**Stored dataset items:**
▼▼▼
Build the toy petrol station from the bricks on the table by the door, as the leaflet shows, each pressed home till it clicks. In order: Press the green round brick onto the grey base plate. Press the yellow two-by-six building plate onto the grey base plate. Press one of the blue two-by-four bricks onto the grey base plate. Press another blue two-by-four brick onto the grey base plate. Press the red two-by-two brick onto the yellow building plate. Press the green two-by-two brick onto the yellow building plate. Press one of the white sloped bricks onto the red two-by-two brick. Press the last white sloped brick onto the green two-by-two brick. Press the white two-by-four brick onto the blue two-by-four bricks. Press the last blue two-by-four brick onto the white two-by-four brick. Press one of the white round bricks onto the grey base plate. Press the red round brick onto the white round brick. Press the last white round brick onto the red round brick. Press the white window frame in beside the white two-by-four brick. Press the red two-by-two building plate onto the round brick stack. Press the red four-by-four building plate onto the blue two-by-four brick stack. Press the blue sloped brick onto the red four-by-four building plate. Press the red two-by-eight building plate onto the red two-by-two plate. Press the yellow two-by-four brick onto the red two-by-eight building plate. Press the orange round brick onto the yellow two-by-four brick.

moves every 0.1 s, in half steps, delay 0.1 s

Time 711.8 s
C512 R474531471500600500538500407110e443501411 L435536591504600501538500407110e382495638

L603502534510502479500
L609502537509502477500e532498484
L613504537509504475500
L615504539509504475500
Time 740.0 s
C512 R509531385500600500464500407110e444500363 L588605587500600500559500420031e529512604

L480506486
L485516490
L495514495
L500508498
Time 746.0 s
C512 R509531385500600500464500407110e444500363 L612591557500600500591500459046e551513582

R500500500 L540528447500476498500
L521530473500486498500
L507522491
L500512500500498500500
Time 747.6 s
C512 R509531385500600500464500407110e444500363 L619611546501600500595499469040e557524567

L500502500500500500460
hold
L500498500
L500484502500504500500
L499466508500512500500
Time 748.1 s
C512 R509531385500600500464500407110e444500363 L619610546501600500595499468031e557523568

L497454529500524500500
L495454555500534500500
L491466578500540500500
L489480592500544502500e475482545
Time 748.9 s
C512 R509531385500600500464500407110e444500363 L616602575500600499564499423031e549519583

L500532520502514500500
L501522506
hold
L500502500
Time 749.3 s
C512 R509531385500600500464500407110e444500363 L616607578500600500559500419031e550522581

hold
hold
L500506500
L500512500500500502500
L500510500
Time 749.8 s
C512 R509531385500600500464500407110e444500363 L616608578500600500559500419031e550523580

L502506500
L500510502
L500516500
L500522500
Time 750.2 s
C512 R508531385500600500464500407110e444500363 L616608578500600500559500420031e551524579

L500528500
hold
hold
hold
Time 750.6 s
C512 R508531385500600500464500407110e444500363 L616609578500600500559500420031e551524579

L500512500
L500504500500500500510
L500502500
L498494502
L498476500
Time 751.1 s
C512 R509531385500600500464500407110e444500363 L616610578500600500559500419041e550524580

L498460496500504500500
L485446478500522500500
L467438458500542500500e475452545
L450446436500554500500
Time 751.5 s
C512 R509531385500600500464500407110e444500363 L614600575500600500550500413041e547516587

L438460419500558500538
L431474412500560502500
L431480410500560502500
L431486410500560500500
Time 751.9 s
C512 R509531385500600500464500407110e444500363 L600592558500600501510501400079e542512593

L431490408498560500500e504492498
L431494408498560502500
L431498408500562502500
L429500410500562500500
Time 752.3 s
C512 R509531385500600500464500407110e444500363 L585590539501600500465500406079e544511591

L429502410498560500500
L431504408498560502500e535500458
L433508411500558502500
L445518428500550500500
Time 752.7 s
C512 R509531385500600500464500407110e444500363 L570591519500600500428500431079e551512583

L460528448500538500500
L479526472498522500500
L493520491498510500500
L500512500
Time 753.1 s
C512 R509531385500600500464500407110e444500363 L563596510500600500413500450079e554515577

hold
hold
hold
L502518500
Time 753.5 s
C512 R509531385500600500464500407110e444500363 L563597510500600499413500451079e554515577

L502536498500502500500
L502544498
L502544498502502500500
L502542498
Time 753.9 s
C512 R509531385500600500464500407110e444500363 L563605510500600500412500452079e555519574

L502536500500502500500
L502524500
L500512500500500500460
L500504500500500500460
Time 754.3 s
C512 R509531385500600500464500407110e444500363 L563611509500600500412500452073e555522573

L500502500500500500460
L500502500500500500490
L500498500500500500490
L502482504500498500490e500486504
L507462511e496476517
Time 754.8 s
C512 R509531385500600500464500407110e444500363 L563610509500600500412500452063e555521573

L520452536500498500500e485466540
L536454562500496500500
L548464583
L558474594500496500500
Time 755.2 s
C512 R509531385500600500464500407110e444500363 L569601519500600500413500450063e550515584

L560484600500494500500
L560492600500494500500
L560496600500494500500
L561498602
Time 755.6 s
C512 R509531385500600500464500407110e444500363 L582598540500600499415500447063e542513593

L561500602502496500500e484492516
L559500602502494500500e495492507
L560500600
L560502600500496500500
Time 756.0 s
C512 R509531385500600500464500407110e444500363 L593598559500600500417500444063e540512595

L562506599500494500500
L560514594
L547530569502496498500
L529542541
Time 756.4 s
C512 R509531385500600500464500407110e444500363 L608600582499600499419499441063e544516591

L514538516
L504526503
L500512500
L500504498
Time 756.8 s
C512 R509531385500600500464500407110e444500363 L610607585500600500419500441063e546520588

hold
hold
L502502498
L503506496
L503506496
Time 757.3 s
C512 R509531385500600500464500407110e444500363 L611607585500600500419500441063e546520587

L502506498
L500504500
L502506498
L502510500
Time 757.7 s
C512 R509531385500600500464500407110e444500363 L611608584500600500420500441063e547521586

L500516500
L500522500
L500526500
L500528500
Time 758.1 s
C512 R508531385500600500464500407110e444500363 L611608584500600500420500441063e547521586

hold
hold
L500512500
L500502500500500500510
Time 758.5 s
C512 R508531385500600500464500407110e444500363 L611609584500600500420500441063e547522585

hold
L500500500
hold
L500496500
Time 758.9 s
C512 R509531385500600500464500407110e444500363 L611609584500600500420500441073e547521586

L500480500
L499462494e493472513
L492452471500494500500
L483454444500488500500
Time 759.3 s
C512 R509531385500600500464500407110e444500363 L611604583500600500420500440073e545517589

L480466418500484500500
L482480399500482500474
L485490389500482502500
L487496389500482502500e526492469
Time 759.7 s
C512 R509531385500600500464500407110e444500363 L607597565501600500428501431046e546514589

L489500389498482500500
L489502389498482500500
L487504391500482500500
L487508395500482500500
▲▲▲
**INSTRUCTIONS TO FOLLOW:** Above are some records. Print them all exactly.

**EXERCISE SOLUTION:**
Build the toy petrol station from the bricks on the table by the door, as the leaflet shows, each pressed home till it clicks. In order: Press the green round brick onto the grey base plate. Press the yellow two-by-six building plate onto the grey base plate. Press one of the blue two-by-four bricks onto the grey base plate. Press another blue two-by-four brick onto the grey base plate. Press the red two-by-two brick onto the yellow building plate. Press the green two-by-two brick onto the yellow building plate. Press one of the white sloped bricks onto the red two-by-two brick. Press the last white sloped brick onto the green two-by-two brick. Press the white two-by-four brick onto the blue two-by-four bricks. Press the last blue two-by-four brick onto the white two-by-four brick. Press one of the white round bricks onto the grey base plate. Press the red round brick onto the white round brick. Press the last white round brick onto the red round brick. Press the white window frame in beside the white two-by-four brick. Press the red two-by-two building plate onto the round brick stack. Press the red four-by-four building plate onto the blue two-by-four brick stack. Press the blue sloped brick onto the red four-by-four building plate. Press the red two-by-eight building plate onto the red two-by-two plate. Press the yellow two-by-four brick onto the red two-by-eight building plate. Press the orange round brick onto the yellow two-by-four brick.

moves every 0.1 s, in half steps, delay 0.1 s

Time 711.8 s
C512 R474531471500600500538500407110e443501411 L435536591504600501538500407110e382495638

L603502534510502479500
L609502537509502477500e532498484
L613504537509504475500
L615504539509504475500
Time 740.0 s
C512 R509531385500600500464500407110e444500363 L588605587500600500559500420031e529512604

L480506486
L485516490
L495514495
L500508498
Time 746.0 s
C512 R509531385500600500464500407110e444500363 L612591557500600500591500459046e551513582

R500500500 L540528447500476498500
L521530473500486498500
L507522491
L500512500500498500500
Time 747.6 s
C512 R509531385500600500464500407110e444500363 L619611546501600500595499469040e557524567

L500502500500500500460
hold
L500498500
L500484502500504500500
L499466508500512500500
Time 748.1 s
C512 R509531385500600500464500407110e444500363 L619610546501600500595499468031e557523568

L497454529500524500500
L495454555500534500500
L491466578500540500500
L489480592500544502500e475482545
Time 748.9 s
C512 R509531385500600500464500407110e444500363 L616602575500600499564499423031e549519583

L500532520502514500500
L501522506
hold
L500502500
Time 749.3 s
C512 R509531385500600500464500407110e444500363 L616607578500600500559500419031e550522581

hold
hold
L500506500
L500512500500500502500
L500510500
Time 749.8 s
C512 R509531385500600500464500407110e444500363 L616608578500600500559500419031e550523580

L502506500
L500510502
L500516500
L500522500
Time 750.2 s
C512 R508531385500600500464500407110e444500363 L616608578500600500559500420031e551524579

L500528500
hold
hold
hold
Time 750.6 s
C512 R508531385500600500464500407110e444500363 L616609578500600500559500420031e551524579

L500512500
L500504500500500500510
L500502500
L498494502
L498476500
Time 751.1 s
C512 R509531385500600500464500407110e444500363 L616610578500600500559500419041e550524580

L498460496500504500500
L485446478500522500500
L467438458500542500500e475452545
L450446436500554500500
Time 751.5 s
C512 R509531385500600500464500407110e444500363 L614600575500600500550500413041e547516587

L438460419500558500538
L431474412500560502500
L431480410500560502500
L431486410500560500500
Time 751.9 s
C512 R509531385500600500464500407110e444500363 L600592558500600501510501400079e542512593

L431490408498560500500e504492498
L431494408498560502500
L431498408500562502500
L429500410500562500500
Time 752.3 s
C512 R509531385500600500464500407110e444500363 L585590539501600500465500406079e544511591

L429502410498560500500
L431504408498560502500e535500458
L433508411500558502500
L445518428500550500500
Time 752.7 s
C512 R509531385500600500464500407110e444500363 L570591519500600500428500431079e551512583

L460528448500538500500
L479526472498522500500
L493520491498510500500
L500512500
Time 753.1 s
C512 R509531385500600500464500407110e444500363 L563596510500600500413500450079e554515577

hold
hold
hold
L502518500
Time 753.5 s
C512 R509531385500600500464500407110e444500363 L563597510500600499413500451079e554515577

L502536498500502500500
L502544498
L502544498502502500500
L502542498
Time 753.9 s
C512 R509531385500600500464500407110e444500363 L563605510500600500412500452079e555519574

L502536500500502500500
L502524500
L500512500500500500460
L500504500500500500460
Time 754.3 s
C512 R509531385500600500464500407110e444500363 L563611509500600500412500452073e555522573

L500502500500500500460
L500502500500500500490
L500498500500500500490
L502482504500498500490e500486504
L507462511e496476517
Time 754.8 s
C512 R509531385500600500464500407110e444500363 L563610509500600500412500452063e555521573

L520452536500498500500e485466540
L536454562500496500500
L548464583
L558474594500496500500
Time 755.2 s
C512 R509531385500600500464500407110e444500363 L569601519500600500413500450063e550515584

L560484600500494500500
L560492600500494500500
L560496600500494500500
L561498602
Time 755.6 s
C512 R509531385500600500464500407110e444500363 L582598540500600499415500447063e542513593

L561500602502496500500e484492516
L559500602502494500500e495492507
L560500600
L560502600500496500500
Time 756.0 s
C512 R509531385500600500464500407110e444500363 L593598559500600500417500444063e540512595

L562506599500494500500
L560514594
L547530569502496498500
L529542541
Time 756.4 s
C512 R509531385500600500464500407110e444500363 L608600582499600499419499441063e544516591

L514538516
L504526503
L500512500
L500504498
Time 756.8 s
C512 R509531385500600500464500407110e444500363 L610607585500600500419500441063e546520588

hold
hold
L502502498
L503506496
L503506496
Time 757.3 s
C512 R509531385500600500464500407110e444500363 L611607585500600500419500441063e546520587

L502506498
L500504500
L502506498
L502510500
Time 757.7 s
C512 R509531385500600500464500407110e444500363 L611608584500600500420500441063e547521586

L500516500
L500522500
L500526500
L500528500
Time 758.1 s
C512 R508531385500600500464500407110e444500363 L611608584500600500420500441063e547521586

hold
hold
L500512500
L500502500500500500510
Time 758.5 s
C512 R508531385500600500464500407110e444500363 L611609584500600500420500441063e547522585

hold
L500500500
hold
L500496500
Time 758.9 s
C512 R509531385500600500464500407110e444500363 L611609584500600500420500441073e547521586

L500480500
L499462494e493472513
L492452471500494500500
L483454444500488500500
Time 759.3 s
C512 R509531385500600500464500407110e444500363 L611604583500600500420500440073e545517589

L480466418500484500500
L482480399500482500474
L485490389500482502500
L487496389500482502500e526492469
Time 759.7 s
C512 R509531385500600500464500407110e444500363 L607597565501600500428501431046e546514589

L489500389498482500500
L489502389498482500500
L487504391500482500500
L487508395500482500500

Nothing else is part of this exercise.